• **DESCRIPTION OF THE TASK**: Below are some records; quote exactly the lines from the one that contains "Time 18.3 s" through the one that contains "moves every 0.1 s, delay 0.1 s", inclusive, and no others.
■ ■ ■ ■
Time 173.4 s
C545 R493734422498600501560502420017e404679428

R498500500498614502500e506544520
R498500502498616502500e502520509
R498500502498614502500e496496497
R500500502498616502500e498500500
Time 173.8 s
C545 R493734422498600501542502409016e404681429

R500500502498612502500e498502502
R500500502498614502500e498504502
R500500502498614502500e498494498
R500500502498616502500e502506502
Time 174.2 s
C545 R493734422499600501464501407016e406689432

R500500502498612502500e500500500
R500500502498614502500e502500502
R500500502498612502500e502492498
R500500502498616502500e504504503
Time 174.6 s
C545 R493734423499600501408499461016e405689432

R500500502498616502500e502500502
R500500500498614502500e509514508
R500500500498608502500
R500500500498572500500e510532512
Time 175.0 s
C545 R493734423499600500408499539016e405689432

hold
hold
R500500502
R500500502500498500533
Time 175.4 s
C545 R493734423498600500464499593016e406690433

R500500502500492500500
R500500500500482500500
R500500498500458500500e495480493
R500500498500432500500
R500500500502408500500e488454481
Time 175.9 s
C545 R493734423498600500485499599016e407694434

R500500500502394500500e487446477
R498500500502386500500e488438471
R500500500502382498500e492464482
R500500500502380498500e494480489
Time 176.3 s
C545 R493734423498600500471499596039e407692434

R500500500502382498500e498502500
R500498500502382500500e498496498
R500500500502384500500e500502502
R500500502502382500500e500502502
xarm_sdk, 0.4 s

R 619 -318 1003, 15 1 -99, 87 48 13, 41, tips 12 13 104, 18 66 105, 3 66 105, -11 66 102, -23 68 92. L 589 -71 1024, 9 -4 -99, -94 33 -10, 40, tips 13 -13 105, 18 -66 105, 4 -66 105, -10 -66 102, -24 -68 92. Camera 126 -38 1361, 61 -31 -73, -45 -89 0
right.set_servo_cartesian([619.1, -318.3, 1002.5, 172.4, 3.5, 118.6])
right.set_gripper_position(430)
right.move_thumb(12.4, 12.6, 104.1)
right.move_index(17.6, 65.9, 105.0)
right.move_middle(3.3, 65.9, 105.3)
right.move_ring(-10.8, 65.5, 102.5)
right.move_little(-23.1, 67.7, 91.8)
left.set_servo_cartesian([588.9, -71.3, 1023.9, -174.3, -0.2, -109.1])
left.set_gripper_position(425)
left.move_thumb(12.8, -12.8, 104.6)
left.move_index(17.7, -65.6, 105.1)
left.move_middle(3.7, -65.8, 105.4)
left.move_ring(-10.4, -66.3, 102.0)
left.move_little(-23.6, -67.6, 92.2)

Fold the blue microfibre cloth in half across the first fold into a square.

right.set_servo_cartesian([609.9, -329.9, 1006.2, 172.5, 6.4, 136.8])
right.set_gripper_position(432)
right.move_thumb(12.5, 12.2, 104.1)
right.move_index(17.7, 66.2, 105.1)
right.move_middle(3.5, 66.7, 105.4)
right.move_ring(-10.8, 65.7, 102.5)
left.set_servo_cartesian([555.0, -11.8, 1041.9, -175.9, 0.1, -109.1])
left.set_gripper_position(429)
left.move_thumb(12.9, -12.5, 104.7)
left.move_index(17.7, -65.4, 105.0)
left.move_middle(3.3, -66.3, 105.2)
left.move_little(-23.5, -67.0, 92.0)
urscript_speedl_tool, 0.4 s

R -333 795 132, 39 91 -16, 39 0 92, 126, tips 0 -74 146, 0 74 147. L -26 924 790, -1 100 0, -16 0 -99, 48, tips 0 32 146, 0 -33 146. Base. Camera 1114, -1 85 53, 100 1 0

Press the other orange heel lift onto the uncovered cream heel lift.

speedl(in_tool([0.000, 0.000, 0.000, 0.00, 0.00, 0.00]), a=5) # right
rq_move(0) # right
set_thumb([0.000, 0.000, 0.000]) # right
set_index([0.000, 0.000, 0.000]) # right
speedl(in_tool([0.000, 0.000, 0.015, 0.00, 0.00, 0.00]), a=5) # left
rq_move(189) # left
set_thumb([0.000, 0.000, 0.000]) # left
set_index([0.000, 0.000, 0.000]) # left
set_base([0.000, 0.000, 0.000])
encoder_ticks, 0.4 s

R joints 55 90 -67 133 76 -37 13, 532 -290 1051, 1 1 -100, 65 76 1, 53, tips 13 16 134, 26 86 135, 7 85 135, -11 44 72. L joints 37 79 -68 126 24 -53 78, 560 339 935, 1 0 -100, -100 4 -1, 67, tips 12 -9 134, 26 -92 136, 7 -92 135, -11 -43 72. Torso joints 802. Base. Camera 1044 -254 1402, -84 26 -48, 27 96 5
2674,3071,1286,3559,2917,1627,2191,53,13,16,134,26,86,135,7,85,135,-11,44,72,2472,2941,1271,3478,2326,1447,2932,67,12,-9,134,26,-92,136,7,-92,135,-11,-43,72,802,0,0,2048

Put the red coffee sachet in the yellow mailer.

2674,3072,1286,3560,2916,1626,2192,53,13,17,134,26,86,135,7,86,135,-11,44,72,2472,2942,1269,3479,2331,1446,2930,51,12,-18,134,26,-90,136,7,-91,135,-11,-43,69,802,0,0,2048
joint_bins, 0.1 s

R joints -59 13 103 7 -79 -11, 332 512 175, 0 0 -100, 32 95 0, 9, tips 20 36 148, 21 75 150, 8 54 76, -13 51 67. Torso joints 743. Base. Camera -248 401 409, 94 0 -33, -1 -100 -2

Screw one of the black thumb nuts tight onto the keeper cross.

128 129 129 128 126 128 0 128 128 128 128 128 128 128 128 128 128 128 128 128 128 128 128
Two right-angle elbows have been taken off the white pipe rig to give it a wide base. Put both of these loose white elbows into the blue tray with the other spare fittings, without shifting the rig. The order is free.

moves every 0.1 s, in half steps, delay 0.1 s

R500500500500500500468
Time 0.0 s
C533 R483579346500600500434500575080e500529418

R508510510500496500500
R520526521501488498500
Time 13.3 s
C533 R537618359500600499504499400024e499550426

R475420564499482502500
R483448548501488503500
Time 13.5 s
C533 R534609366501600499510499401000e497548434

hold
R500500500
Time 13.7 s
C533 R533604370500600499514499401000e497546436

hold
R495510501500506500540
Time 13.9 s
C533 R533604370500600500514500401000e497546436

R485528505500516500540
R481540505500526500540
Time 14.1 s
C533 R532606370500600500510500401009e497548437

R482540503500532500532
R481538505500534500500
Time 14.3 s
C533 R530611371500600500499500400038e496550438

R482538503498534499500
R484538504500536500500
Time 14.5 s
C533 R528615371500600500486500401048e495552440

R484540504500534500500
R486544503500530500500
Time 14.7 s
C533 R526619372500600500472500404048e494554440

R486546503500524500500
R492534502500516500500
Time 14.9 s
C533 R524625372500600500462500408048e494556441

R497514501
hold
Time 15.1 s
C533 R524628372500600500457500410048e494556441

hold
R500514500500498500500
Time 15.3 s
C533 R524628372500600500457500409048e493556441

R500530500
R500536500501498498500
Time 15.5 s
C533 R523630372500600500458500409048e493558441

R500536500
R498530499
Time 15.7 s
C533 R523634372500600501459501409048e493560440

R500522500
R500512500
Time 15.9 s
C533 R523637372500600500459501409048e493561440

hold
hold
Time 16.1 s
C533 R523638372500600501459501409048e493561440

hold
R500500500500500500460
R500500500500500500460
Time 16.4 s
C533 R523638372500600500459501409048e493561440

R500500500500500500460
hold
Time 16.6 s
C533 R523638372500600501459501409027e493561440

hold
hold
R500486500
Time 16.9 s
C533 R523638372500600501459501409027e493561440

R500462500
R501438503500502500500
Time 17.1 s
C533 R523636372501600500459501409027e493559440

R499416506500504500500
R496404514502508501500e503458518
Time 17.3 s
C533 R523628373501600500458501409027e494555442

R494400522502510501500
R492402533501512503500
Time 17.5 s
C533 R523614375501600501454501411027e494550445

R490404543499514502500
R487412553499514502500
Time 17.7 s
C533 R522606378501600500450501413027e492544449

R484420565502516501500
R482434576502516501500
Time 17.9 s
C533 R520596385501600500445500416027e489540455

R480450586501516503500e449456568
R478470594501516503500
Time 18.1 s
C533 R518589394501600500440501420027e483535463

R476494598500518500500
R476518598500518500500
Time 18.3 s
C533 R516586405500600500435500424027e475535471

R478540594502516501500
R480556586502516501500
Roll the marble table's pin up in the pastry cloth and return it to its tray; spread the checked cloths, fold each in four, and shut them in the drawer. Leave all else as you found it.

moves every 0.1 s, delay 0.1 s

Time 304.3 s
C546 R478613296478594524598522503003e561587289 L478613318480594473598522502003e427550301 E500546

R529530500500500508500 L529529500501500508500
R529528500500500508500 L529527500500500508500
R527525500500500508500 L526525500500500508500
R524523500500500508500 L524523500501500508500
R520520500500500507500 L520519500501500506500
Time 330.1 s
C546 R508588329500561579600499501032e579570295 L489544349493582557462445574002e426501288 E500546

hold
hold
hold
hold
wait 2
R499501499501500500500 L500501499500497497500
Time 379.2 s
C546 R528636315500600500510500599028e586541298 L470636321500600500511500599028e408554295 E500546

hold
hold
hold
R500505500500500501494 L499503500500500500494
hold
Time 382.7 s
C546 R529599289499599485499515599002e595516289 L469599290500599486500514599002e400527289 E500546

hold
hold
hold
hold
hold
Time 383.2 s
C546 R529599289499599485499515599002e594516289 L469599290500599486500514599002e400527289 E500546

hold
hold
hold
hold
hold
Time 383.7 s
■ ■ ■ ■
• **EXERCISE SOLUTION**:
Time 18.3 s
C533 R516586405500600500435500424027e475535471

R478540594502516501500
R480556586502516501500
Roll the marble table's pin up in the pastry cloth and return it to its tray; spread the checked cloths, fold each in four, and shut them in the drawer. Leave all else as you found it.

moves every 0.1 s, delay 0.1 s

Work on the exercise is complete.